El sábado por la mañana, al igual que siempre, Joaquín tomó una de las carretillas para colocar los artículos que iba a comprar, y comenzó a desplazarse por los pasillos entre anaqueles. No había caminado mucho cuando vio que la chica de su sueño se encontraba allí, como siempre, esperando asesorar a alguien con respecto a cómo preparar las pastas italianas de la compañía que ella representaba. Joaquín se acercó despacio y cuando estuvo cerca de ella, de forma bastante alegre le dijo:
—¿Qué tal, bella princesa?
—Muy bien —le contestó la chica de manera jovial y zalamera.
—Vaya, eso me alegra mucho. ¿Sabes una cosa?
—Qué cosa.
—Una de estas noches pasadas soñé contigo.
—¿Algo bueno?
—Delicioso…
—¿Lo puedo saber?
—Sólo si me das una asesoría privada y a domicilio.
—Es posible, pero sólo si va conmigo una amiga.

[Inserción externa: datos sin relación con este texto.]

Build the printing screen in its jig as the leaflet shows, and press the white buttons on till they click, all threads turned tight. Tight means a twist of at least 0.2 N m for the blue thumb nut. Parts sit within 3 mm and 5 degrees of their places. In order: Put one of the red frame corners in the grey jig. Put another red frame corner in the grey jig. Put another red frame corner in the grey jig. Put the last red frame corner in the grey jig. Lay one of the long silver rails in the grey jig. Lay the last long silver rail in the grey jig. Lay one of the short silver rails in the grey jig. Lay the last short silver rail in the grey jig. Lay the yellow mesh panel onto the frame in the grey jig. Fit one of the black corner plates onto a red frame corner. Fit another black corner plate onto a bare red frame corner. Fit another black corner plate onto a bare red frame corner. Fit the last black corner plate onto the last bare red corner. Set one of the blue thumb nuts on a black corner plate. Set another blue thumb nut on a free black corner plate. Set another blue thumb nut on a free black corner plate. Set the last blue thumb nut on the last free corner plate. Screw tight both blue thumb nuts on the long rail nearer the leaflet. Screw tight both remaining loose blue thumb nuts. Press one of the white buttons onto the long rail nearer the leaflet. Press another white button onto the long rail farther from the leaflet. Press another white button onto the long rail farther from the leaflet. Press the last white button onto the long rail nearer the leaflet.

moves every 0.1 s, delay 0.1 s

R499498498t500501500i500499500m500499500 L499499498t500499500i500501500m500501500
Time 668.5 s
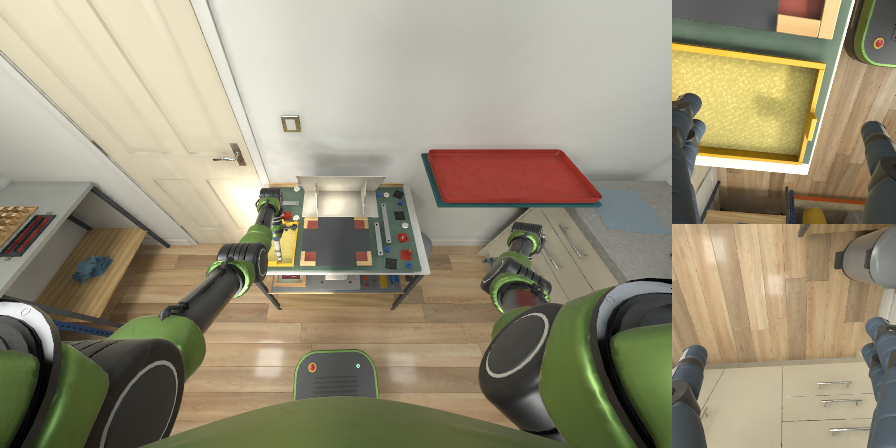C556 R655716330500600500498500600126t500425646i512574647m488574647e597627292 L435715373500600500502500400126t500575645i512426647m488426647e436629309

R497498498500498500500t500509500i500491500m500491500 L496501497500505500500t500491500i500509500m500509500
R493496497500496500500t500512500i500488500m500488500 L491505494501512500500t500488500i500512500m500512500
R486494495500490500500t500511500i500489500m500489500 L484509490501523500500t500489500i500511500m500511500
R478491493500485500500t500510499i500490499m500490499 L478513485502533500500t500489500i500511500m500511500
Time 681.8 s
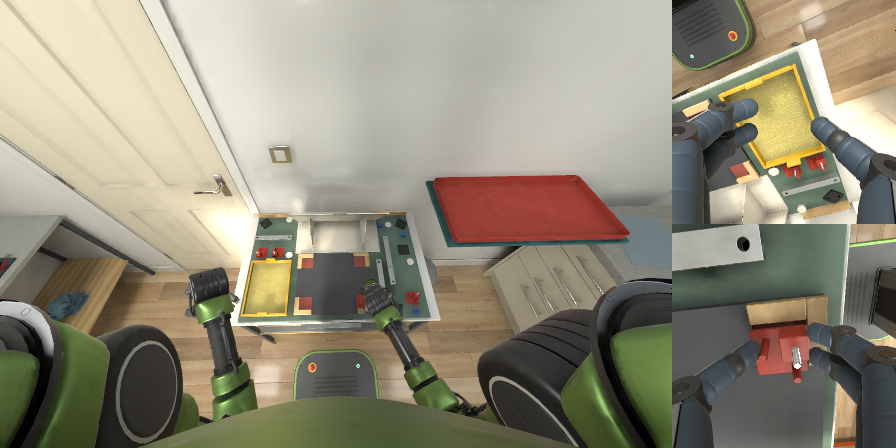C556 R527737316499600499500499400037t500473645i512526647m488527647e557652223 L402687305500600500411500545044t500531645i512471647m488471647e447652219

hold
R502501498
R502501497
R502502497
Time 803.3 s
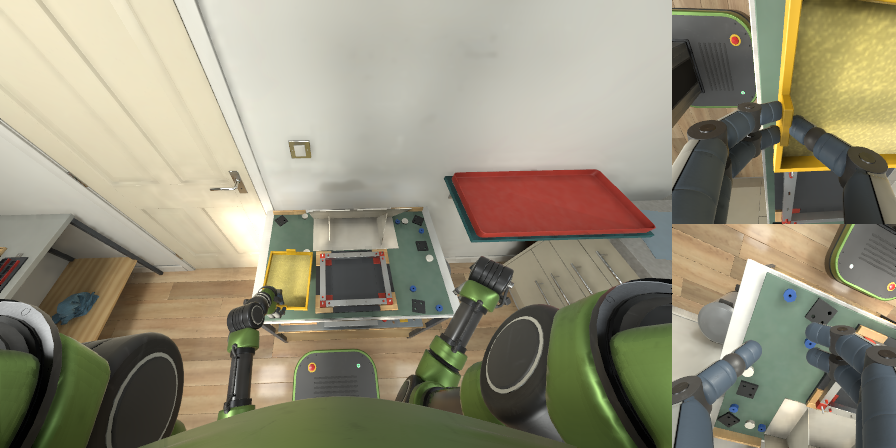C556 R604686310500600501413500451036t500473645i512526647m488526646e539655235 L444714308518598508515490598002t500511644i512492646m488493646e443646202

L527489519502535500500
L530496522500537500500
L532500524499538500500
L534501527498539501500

—No hay ningún problema… ¿A qué hora puedo pasar por vosotras?
—A las seis de la tarde ya estamos libres, ella trabaja también aquí en las oficinas administrativas.
—De acuerdo, paso por ambas a las seis de la tarde,…Sólo una cosa…
—¿Sí?
—Perdonad mi mala educación, mi nombre es Joaquín, Joaquín Quiroga.
—El mío es Ania Valeria y el de mi amiga: Vera. Te estaremos esperando a la seis…
Joaquín se quedó altamente asombrado, pues aquellos nombres coincidían exactamente con los de las chicas del sueño. Nada más había que esperar a que se comportaran de igual manera.
—Claro que sí, Valeria, a ver si nos preparas un exquisito penne al pesto.
—Por supuesto —dijo la chica despidiéndose, mientras Joaquín se retiraba, Y luego para sus adentros pensó: «Aunque a mí lo que me gustaría es tu pene sin pesto».